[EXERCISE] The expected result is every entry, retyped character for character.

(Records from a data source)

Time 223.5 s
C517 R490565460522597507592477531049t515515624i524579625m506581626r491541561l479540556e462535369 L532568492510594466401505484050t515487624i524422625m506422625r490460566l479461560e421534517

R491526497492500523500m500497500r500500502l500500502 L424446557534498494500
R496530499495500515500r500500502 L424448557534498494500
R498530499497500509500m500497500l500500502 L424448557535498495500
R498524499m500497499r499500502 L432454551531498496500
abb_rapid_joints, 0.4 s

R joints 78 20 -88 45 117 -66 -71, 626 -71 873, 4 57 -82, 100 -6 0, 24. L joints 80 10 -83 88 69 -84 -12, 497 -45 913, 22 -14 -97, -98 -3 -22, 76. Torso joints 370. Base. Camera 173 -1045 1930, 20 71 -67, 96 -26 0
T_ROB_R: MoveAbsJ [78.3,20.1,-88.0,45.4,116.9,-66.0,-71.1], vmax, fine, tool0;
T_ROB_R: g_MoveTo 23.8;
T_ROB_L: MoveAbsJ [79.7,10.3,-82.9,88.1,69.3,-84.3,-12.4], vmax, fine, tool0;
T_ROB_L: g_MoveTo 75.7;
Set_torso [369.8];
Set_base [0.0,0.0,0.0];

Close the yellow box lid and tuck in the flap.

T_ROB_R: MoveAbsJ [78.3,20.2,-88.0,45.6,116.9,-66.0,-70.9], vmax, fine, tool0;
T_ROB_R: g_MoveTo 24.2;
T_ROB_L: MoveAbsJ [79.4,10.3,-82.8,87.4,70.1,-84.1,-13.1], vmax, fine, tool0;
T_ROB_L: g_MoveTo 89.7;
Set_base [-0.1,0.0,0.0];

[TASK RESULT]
Time 223.5 s
C517 R490565460522597507592477531049t515515624i524579625m506581626r491541561l479540556e462535369 L532568492510594466401505484050t515487624i524422625m506422625r490460566l479461560e421534517

R491526497492500523500m500497500r500500502l500500502 L424446557534498494500
R496530499495500515500r500500502 L424448557534498494500
R498530499497500509500m500497500l500500502 L424448557535498495500
R498524499m500497499r499500502 L432454551531498496500
abb_rapid_joints, 0.4 s

R joints 78 20 -88 45 117 -66 -71, 626 -71 873, 4 57 -82, 100 -6 0, 24. L joints 80 10 -83 88 69 -84 -12, 497 -45 913, 22 -14 -97, -98 -3 -22, 76. Torso joints 370. Base. Camera 173 -1045 1930, 20 71 -67, 96 -26 0
T_ROB_R: MoveAbsJ [78.3,20.1,-88.0,45.4,116.9,-66.0,-71.1], vmax, fine, tool0;
T_ROB_R: g_MoveTo 23.8;
T_ROB_L: MoveAbsJ [79.7,10.3,-82.9,88.1,69.3,-84.3,-12.4], vmax, fine, tool0;
T_ROB_L: g_MoveTo 75.7;
Set_torso [369.8];
Set_base [0.0,0.0,0.0];

Close the yellow box lid and tuck in the flap.

T_ROB_R: MoveAbsJ [78.3,20.2,-88.0,45.6,116.9,-66.0,-70.9], vmax, fine, tool0;
T_ROB_R: g_MoveTo 24.2;
T_ROB_L: MoveAbsJ [79.4,10.3,-82.8,87.4,70.1,-84.1,-13.1], vmax, fine, tool0;
T_ROB_L: g_MoveTo 89.7;
Set_base [-0.1,0.0,0.0];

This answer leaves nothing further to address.